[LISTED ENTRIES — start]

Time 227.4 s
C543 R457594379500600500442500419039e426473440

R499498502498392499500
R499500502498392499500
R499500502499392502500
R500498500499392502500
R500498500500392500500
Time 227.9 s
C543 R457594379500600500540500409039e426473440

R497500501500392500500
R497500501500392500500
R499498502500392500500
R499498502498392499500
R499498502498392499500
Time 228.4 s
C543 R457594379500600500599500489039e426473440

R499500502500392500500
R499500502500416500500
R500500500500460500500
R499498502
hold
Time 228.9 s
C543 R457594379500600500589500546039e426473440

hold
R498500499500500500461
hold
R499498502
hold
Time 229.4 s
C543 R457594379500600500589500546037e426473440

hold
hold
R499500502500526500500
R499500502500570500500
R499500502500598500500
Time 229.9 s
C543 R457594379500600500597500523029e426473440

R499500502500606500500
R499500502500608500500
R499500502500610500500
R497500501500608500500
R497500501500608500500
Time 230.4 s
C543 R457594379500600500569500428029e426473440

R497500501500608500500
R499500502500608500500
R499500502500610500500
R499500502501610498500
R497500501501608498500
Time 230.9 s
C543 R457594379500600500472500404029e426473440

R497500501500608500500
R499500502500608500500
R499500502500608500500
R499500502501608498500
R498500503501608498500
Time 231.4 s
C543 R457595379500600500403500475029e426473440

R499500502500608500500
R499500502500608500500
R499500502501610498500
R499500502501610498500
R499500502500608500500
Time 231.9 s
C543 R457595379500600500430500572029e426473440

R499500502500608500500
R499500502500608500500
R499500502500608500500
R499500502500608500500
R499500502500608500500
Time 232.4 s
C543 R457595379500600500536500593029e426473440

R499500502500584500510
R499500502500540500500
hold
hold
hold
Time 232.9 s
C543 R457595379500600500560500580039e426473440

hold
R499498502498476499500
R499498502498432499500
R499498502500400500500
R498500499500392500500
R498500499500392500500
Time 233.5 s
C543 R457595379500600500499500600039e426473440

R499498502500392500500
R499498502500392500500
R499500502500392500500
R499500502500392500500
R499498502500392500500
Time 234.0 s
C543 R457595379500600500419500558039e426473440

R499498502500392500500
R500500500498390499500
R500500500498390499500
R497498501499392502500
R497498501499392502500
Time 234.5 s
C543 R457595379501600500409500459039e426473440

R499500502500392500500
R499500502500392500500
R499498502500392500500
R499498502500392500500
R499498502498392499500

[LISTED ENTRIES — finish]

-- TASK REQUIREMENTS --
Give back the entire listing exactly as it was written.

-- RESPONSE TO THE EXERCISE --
Time 227.4 s
C543 R457594379500600500442500419039e426473440

R499498502498392499500
R499500502498392499500
R499500502499392502500
R500498500499392502500
R500498500500392500500
Time 227.9 s
C543 R457594379500600500540500409039e426473440

R497500501500392500500
R497500501500392500500
R499498502500392500500
R499498502498392499500
R499498502498392499500
Time 228.4 s
C543 R457594379500600500599500489039e426473440

R499500502500392500500
R499500502500416500500
R500500500500460500500
R499498502
hold
Time 228.9 s
C543 R457594379500600500589500546039e426473440

hold
R498500499500500500461
hold
R499498502
hold
Time 229.4 s
C543 R457594379500600500589500546037e426473440

hold
hold
R499500502500526500500
R499500502500570500500
R499500502500598500500
Time 229.9 s
C543 R457594379500600500597500523029e426473440

R499500502500606500500
R499500502500608500500
R499500502500610500500
R497500501500608500500
R497500501500608500500
Time 230.4 s
C543 R457594379500600500569500428029e426473440

R497500501500608500500
R499500502500608500500
R499500502500610500500
R499500502501610498500
R497500501501608498500
Time 230.9 s
C543 R457594379500600500472500404029e426473440

R497500501500608500500
R499500502500608500500
R499500502500608500500
R499500502501608498500
R498500503501608498500
Time 231.4 s
C543 R457595379500600500403500475029e426473440

R499500502500608500500
R499500502500608500500
R499500502501610498500
R499500502501610498500
R499500502500608500500
Time 231.9 s
C543 R457595379500600500430500572029e426473440

R499500502500608500500
R499500502500608500500
R499500502500608500500
R499500502500608500500
R499500502500608500500
Time 232.4 s
C543 R457595379500600500536500593029e426473440

R499500502500584500510
R499500502500540500500
hold
hold
hold
Time 232.9 s
C543 R457595379500600500560500580039e426473440

hold
R499498502498476499500
R499498502498432499500
R499498502500400500500
R498500499500392500500
R498500499500392500500
Time 233.5 s
C543 R457595379500600500499500600039e426473440

R499498502500392500500
R499498502500392500500
R499500502500392500500
R499500502500392500500
R499498502500392500500
Time 234.0 s
C543 R457595379500600500419500558039e426473440

R499498502500392500500
R500500500498390499500
R500500500498390499500
R497498501499392502500
R497498501499392502500
Time 234.5 s
C543 R457595379501600500409500459039e426473440

R499500502500392500500
R499500502500392500500
R499498502500392500500
R499498502500392500500
R499498502498392499500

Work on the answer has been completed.